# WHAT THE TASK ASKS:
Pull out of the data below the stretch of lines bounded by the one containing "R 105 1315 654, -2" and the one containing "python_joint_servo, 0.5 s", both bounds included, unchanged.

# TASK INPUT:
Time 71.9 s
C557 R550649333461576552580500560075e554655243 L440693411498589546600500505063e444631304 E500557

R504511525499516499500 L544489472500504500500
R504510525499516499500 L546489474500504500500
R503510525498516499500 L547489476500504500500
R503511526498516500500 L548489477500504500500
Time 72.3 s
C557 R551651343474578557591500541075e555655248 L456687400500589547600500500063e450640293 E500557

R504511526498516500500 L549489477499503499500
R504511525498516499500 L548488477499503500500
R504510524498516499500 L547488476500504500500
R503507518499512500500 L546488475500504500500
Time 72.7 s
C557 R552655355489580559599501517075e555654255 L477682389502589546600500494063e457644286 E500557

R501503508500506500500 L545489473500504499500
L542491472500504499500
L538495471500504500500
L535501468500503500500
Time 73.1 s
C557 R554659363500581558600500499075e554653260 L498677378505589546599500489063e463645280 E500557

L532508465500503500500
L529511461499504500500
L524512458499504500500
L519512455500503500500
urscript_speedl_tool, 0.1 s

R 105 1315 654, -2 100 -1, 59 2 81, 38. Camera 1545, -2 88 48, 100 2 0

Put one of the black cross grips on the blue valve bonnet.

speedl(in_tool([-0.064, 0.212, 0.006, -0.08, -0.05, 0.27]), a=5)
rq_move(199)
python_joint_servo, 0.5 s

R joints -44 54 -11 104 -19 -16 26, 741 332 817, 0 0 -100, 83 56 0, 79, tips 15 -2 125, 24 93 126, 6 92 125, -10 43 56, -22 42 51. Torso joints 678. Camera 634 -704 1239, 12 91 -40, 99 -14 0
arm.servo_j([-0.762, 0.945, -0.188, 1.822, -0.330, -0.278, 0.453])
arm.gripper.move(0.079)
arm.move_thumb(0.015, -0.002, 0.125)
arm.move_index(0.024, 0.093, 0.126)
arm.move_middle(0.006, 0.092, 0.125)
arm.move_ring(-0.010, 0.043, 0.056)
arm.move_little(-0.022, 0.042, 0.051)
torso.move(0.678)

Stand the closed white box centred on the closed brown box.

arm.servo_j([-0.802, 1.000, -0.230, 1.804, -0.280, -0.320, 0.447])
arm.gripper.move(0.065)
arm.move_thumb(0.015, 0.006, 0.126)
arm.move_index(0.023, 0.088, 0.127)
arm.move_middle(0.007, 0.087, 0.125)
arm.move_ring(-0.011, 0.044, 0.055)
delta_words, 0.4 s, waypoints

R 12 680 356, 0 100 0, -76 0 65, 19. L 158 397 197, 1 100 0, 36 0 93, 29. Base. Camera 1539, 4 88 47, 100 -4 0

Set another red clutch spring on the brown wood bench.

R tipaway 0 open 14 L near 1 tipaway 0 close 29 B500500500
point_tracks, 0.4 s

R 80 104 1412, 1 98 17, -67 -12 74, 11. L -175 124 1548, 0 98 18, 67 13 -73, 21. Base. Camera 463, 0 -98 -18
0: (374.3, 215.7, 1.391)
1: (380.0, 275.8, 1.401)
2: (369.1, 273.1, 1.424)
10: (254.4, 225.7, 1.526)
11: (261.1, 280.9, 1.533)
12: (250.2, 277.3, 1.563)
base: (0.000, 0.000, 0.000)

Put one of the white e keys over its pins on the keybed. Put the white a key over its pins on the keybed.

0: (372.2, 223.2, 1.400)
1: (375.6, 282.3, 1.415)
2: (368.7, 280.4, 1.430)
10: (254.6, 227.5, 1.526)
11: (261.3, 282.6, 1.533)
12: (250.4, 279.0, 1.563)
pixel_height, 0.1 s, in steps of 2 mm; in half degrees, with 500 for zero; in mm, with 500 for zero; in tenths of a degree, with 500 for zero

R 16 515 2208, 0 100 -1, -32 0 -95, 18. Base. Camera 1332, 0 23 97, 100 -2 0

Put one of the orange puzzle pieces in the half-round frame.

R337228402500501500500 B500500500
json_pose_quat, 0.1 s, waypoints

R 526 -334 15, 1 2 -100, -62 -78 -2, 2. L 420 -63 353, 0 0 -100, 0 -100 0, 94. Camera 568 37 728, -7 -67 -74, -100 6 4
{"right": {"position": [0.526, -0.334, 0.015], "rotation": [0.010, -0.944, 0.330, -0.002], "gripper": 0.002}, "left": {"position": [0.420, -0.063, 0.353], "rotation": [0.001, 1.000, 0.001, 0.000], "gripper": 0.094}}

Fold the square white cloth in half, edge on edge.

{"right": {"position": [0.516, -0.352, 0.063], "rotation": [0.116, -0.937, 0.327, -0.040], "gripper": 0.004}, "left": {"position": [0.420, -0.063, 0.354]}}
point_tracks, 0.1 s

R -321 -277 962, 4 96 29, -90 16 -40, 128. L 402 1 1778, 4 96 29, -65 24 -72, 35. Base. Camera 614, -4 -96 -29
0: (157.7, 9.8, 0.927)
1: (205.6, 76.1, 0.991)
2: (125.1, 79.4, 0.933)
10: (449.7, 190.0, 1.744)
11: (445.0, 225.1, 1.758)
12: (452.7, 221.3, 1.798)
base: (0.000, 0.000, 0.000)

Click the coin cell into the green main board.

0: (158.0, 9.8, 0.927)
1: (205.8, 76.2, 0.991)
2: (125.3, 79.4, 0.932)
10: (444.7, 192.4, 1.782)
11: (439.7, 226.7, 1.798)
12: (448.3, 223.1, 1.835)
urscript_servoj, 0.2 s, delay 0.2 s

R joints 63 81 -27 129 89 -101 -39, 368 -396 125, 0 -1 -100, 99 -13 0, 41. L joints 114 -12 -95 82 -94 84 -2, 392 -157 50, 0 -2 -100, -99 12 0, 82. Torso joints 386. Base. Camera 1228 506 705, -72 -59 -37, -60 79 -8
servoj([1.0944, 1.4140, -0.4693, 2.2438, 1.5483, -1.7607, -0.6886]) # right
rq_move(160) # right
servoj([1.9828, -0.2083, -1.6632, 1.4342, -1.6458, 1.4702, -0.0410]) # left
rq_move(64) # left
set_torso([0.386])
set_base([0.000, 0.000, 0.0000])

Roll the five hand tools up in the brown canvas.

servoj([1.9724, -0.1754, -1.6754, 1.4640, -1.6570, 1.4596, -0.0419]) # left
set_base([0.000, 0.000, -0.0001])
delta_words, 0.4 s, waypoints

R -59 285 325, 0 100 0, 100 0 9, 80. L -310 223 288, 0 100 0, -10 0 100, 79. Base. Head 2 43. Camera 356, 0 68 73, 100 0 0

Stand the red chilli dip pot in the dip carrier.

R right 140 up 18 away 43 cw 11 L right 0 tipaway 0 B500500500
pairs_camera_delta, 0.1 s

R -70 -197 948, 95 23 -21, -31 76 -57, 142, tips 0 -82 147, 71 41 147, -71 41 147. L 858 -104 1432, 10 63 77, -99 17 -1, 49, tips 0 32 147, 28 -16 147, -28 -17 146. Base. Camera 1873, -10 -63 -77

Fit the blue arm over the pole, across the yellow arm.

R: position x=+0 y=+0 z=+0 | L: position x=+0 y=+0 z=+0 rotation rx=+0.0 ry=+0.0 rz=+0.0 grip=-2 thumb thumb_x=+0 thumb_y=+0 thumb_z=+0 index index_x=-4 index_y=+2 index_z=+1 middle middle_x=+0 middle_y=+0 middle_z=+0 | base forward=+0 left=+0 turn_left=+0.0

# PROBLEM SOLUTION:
R 105 1315 654, -2 100 -1, 59 2 81, 38. Camera 1545, -2 88 48, 100 2 0

Put one of the black cross grips on the blue valve bonnet.

speedl(in_tool([-0.064, 0.212, 0.006, -0.08, -0.05, 0.27]), a=5)
rq_move(199)
python_joint_servo, 0.5 s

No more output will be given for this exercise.